253. The Panel accepted the evidence of Witness JE. The Panel was satisfied that the Registrant’s email did not demonstrate any appreciation for the risks associated with conducting the leisure activity outdoors given the patient’s medical and physical problems.

254. Accordingly, particular 10(e) was found proved.
 
Patient K

 

255. The Registrant carried out his initial session with Patient K on 12 January 2016. Patient K had an infection of the brain tissue which resulted in weakness in his arms and legs. Patient K did not have cognitive problems.


Particulars 11(a)(i), 11(a)(ii) and 11(a)(iii) – Found Proved

‘Between 12 and 28 January 2016, in respect of Patient K you:

Did not record progress notes in a timely manner in relation to visits completed on or around:

i. 13 January 2016;

ii. 15 January 2016;

iii. 19 January 2016.’


256. Witness JE informed the Panel in her witness statement that the Registrant completed a visit with Patient K on 13 January 2016, 15 January 2016 and 19 January 2016 which were not recorded until the afternoon of 21 January 2016. She stated that none of the recordings complied with the Trust’s Clinical Record Keeping Policy.

257. The Panel accepted the evidence of Witness JE. The Panel noted that the Trust’s policy required records to be made as soon as possible and within a maximum of 24 hours of the contact with the patient. The Panel was satisfied that none of the relevant recordings were made with the required time-frame and there was no evidence before the Panel that this was for good reason.

258. Accordingly, particulars 11(a)(i), 11(a)(ii) and 11(a)(iii) were found proved.


Decision on Grounds

 Panel’s Approach

259. In view of the Panel’s factual findings the Panel went on to consider the issue of grounds but only in relation to the particulars that were found proved. No further
 
consideration was given to the particulars that were found not proved. The Panel was aware that determining the issue of lack of competence and/or misconduct is a matter of judgement; there is no standard of proof.

260. The Panel took into account the submissions of Ms Thompson and accepted the Legal Assessor’s advice.

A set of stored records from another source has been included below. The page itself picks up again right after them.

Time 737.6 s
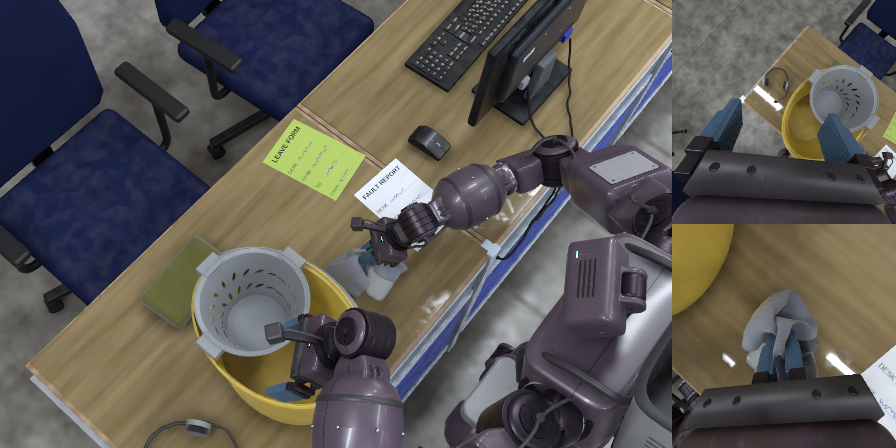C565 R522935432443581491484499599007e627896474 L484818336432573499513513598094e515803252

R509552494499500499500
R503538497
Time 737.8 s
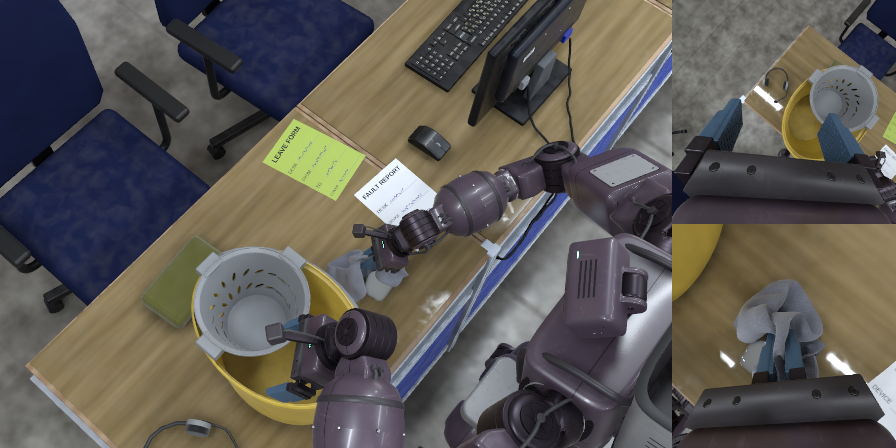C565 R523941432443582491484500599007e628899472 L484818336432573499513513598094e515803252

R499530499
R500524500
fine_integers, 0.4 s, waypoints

261. The Panel was aware that lack of competence can be distinguished from misconduct in that it indicates an inability to work at the required level and connotes a standard of professional performance which is unacceptably low which has usually been demonstrated by reference to a fair sample of the Registrant’s work. The Panel also noted that negligence may amount to misconduct if it is sufficiently serious. The Panel was aware that a breach of the standards alone does not necessarily constitute misconduct. The Panel also bore in mind the explanation of that term given by the Privy Council in the case of Roylance v GMC (No.2) [2000] 1 AC 311 where it was stated that:

“Misconduct is a word of general effect, involving some act or omission which falls short of what would be proper in the circumstances. The standard of propriety may often be found by reference to the rules and standards ordinarily required to be followed by a … practitioner in the particular circumstances. The misconduct is qualified in two respects. First, it is qualified by the word ‘professional’ which links the misconduct to the profession ... Secondly, the misconduct is qualified by the word ‘serious’. It is not any professional misconduct which will qualify. The professional misconduct must be serious.”

 

Decision

Lack of Competence

262. The Panel noted that the Registrant appeared to have worked effectively and competently as an occupational therapist for a significant period as he was employed by the Trust for approximately 16 years. The relevant difficulties arose during a period between December 2015 and June 2016, three months after the Registrant was rotated into the Team.
 
263. The Panel was satisfied that the majority of its factual findings relate to deficiencies which are core competencies for an occupational therapist. Although the Registrant must have been capable of working to the required standard during his career there was no information before the Panel to fully explain the decline in the quality of his clinical practice. The Registrant’s health condition was a life-long condition and did not appear to adequately explain the decline. The Panel noted that the Trust implemented its formal performance review process rather than its disciplinary procedures and took this into account in determining that most of the factual findings relate to deficient professional performance. The Panel accepted Witness JE’s evidence that the Registrant required an increased level of supervision that would not normally be required for a first- or second-year student, let alone a Band 6 occupational therapist.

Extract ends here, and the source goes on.